When Souji at last spoke, his voice sounded different—dazed, hesitant. “Then what do we do?”
“There is a mountain in Snake Province,” Daji said. “Not far from here. It will be quite a march, but—”
“We have a dirigible,” said one of Nezha’s envoys. He spoke eagerly, like he was trying to impress. If Rin weren’t so terrified, she would have laughed. “We have the fuel. We could fly there in less than a day.”
“Very good, officer,” Daji cooed.
No one objected. Daji had these men well and truly trapped. Good, Rin thought. Now gut them.
But Daji didn’t move.
“I’ve heard of this mountain,” Souji said after a pause. “It’s impossible to find.”
“Only for those who don’t know where they’re going,” Daji said. “But I have been there many times.”

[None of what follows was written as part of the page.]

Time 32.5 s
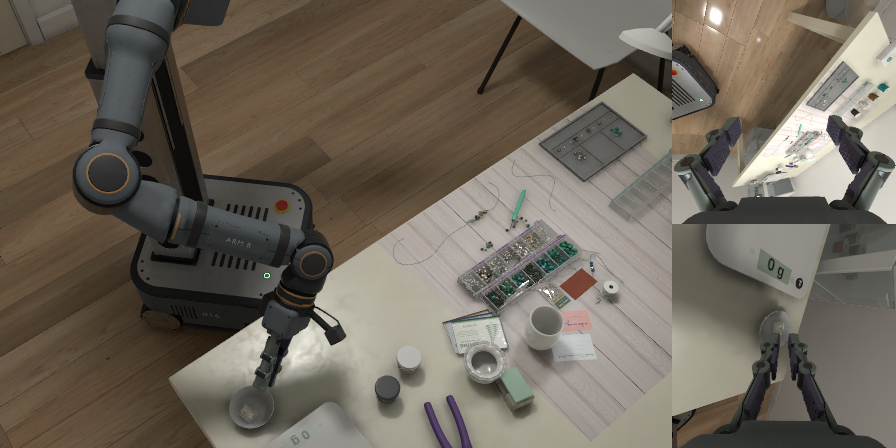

“And who are you?” Souji asked. The question didn’t sound like a challenge. He sounded confused, rather, like a man who had just awoken from a deep slumber to find himself in unfamiliar forest. Souji was groping through the mist, trying desperately to catch hold of clarity.
Daji gave a low chuckle. “Only an old woman who has seen a fair bit of the world.”

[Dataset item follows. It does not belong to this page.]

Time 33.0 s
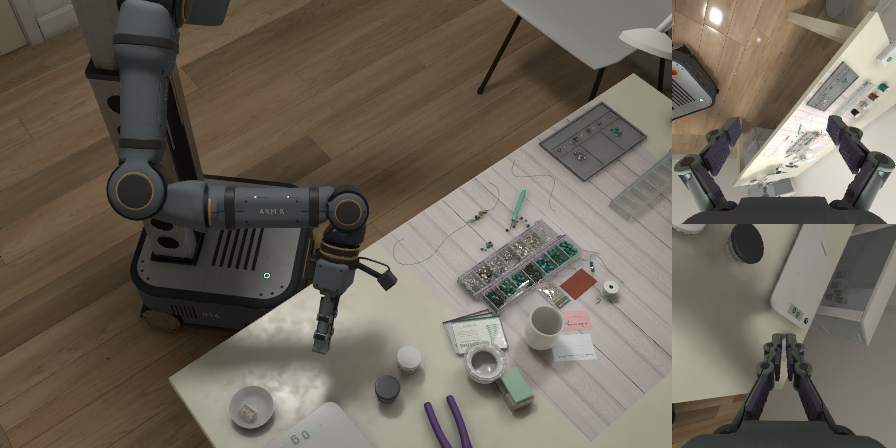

“But you don’t . . .” Souji trailed off. His question dissipated into nothing. Rin wished she could see his face.
“The Young Marshal will want to see her first,” said the first of Nezha’s envoys, the one who had put his boot on Rin’s neck. “He’ll want to know that she—”

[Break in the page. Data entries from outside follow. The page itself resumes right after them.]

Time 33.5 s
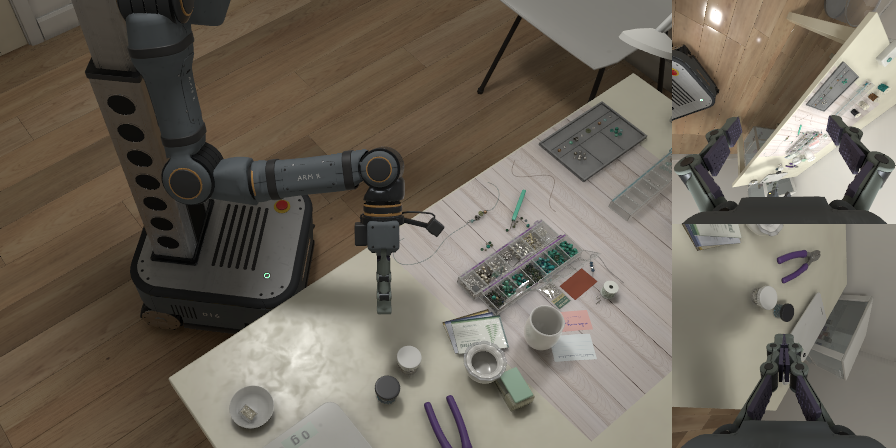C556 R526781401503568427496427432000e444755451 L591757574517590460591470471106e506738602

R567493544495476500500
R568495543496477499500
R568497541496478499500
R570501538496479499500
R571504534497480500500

“Your Young Marshal will be content with your report,” Daji said smoothly. “You are his loyal lieutenants. He’ll trust your word. Wait any longer and you risk that she wakes.”
“But we were tasked to—”
“Yin Nezha is weak and ailing,” Daji said. “He cannot face the Speerly right now. What do you think he will do if she strikes? She will burn him in his bed, and you will be known as the men who brought this monster to his lair. Would you murder your own general?”
“But he said she’d lost the fire,” said the soldier.
“And you trust this man?” Daji pressed. “You’ll wager the Young Marshal’s life on the words of a guerrilla commander?”
“No,” the soldier murmured. “But we—”
“Don’t think,” Daji whispered. Her voice was like gossamer silk. “Why think? Don’t trouble yourself with such thoughts. It’s much easier to obey, remember? You only have to do as I say, and you’ll be at peace.”
Another meek silence descended over the room.
“Good,” Daji cooed. “Good boys.”
Rin couldn’t see Daji’s eyes, not from this angle, but even she felt drowsy, lured into the soft, comforting undulations of Daji’s voice.
Daji bent over Rin and smoothed the hair away from her face. Her fingers lingered over Rin’s exposed neck. “Now, you’ll want to sedate her for the trip.”
The trip.
This wasn’t all just a ploy, then. They really were taking her to the Chuluu Korikh. The stone prison, the hell inside the mountain, the place where shamans who had gone mad were taken to be locked in stone, trapped forever, unable to call their gods and unable to die.
Gods, no. Not there.
Rin had been to the Chuluu Korikh once. The very thought of returning made her feel as if she were drowning.
She tried to lift her head. Tried to say something, to do anything. But Daji’s whispers washed over her thoughts like a cool, cleansing stream.
“Don’t think.” Rin barely heard distinct words anymore, just music, just tinkling notes that soothed her mind like a lullaby.
“Give up, darling. Trust me, this is easier. This is so much easier.”